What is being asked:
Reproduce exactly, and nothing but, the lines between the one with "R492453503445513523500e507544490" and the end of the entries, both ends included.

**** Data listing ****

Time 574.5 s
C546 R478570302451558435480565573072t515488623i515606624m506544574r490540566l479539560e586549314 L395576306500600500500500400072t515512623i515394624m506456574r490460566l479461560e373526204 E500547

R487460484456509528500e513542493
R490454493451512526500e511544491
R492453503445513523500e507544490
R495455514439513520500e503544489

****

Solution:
R492453503445513523500e507544490
R495455514439513520500e503544489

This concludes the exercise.